“It’s okay.” Xotichl shrugs. “Really. Most of you have known me forever, which means you should know that I don’t need my sight in order to see. Especially when I see far better without it. True vision doesn’t depend on the eyes. I guess I always knew that in theory, but now I know it for real.”
She leans into Auden and he slips an arm around her, whispers into her ear. So visibly moved by her wish, he needs a moment before he can voice his. “With the Richters dead, we’re probably in the clear, but just in case, I’m asking for Xotichl and me to be released from that contract Luther had me sign. I want to go back to playing local clubs with Epitaph and become successful the old-fashioned way—because we earn it and our music merits it—not because I traded my soul for fortune and fame.”
Xotichl squints at him, her eyes filled with tears, as Auden pulls her tightly to his chest and drops a kiss onto her forehead, and we all turn away, allowing them a moment of privacy.
When it’s Dace’s turn, he simply says, “I want the same thing I’ve wanted since the day Daire Lyons Santos stepped into my life.”
And when he returns the feather to me, I hold it tightly, and say, “I want a glimpse into the future. I want to see one good thing I can cling to if things should ever turn bad again.”
Dace squeezes my shoulder as I close my eyes and wait, trusting the vision will appear in my head, but it’s Valentina’s laughter I hear instead.
Open your eyes, she urges, so I do.
I snap my eyes open, and suddenly, I’m looking at an image of me, but I’m no longer in the Lowerworld.
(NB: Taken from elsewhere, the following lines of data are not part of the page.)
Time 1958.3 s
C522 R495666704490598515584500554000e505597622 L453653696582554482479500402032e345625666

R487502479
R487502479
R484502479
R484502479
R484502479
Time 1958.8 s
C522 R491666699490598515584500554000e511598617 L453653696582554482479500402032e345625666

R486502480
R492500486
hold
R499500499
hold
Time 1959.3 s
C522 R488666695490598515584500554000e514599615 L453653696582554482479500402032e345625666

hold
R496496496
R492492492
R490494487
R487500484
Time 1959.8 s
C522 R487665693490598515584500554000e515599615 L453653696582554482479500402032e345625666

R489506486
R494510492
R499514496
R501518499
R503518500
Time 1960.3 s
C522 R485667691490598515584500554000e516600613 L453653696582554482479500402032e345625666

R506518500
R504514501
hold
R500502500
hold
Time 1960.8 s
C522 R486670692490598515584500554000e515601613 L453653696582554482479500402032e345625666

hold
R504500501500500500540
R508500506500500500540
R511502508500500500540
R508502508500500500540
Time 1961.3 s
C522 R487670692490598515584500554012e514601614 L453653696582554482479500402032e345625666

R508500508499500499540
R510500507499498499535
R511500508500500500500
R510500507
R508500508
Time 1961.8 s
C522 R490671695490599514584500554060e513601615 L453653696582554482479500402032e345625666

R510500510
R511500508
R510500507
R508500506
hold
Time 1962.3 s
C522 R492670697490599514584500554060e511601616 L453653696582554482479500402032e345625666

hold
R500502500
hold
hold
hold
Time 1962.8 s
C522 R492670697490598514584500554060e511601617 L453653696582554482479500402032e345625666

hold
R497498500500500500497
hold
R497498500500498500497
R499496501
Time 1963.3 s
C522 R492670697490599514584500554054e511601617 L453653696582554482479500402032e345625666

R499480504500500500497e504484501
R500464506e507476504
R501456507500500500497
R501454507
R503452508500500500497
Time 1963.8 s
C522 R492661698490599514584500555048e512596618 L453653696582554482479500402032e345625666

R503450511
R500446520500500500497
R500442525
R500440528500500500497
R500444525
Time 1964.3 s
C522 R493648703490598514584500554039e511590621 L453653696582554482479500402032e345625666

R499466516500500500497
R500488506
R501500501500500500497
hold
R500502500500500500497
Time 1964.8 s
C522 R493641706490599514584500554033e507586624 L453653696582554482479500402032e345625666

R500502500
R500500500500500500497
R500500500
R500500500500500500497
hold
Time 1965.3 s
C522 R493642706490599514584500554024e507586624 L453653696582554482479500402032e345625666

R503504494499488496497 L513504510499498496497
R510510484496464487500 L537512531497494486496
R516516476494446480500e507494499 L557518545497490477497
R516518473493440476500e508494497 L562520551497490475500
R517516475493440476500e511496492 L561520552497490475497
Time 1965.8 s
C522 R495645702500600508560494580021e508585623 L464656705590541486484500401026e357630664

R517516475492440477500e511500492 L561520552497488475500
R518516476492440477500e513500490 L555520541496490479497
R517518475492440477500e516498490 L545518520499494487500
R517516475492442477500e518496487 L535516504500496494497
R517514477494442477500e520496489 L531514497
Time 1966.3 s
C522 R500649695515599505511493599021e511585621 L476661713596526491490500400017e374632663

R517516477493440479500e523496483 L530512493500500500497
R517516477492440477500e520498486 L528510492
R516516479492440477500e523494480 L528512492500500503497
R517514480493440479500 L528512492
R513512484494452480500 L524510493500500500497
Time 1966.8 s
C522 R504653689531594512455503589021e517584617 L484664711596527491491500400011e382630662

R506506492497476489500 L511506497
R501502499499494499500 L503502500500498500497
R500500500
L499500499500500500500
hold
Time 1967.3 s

I’m in . . . a sick bed?
But I said one good thing!
Keep looking, she tells me.
I’m sweaty.
Clammy.
Pale in some places, flushed in others.
My hair much shorter than it is now, barely reaching my shoulders.
There are faint traces of lines fanning my eyes, a slim gold band on my left ring finger, and I seem to be in some sort of distress. Or maybe just exhausted, it’s hard to tell.
One thing’s for sure—I should’ve known better.
Should’ve never asked for a peek into the future.
I never allowed myself that kind of indulgence before, so why risk it now? Just because the Richters are dead doesn’t mean thi
s will end any better.
I mean, what’s next? A vision of the Bone Keeper and her sinister skirt of snakes flaying my flesh and collecting their bounty?
Daire, please, Valentina says. Have I ever let you down?
Well, there were times you failed to show . . . but, now I realize you were always standing by, letting me find my own way.
Which is what I’m doing now. Keep watching . . .
I switch from doubt and anxiety to the scene unfolding before me, and that’s when I see it.
That’s when I begin to understand what’s really occurring.
And before I can do anything to stop it, my face is streaming with tears at the sight of Dace standing before me, his hair cropped short, his body lean and muscular, his features a bit more angular than they are now, but he’s still as devastatingly handsome as ever, if not more so for all that we’ve been through together. And standing right beside him is a young woman I instinctively recognize as a midwife I trained, placing a newborn baby in each of his arms.
Twins!
And they’re ours?
You’re a doctor of holistic health. Dace is the mayor of Enchantment. And this is your family—a boy and a girl.
Enjoy your “something to cling to.” Valentina laughs, circling her arms around me and embracing me with such an abundance of unconditional love I nearly fold under the weight of it. The two of us watching the future fade. And when it’s no more than a memory, she vanishes with it, leaving me sobbing before my family and friends.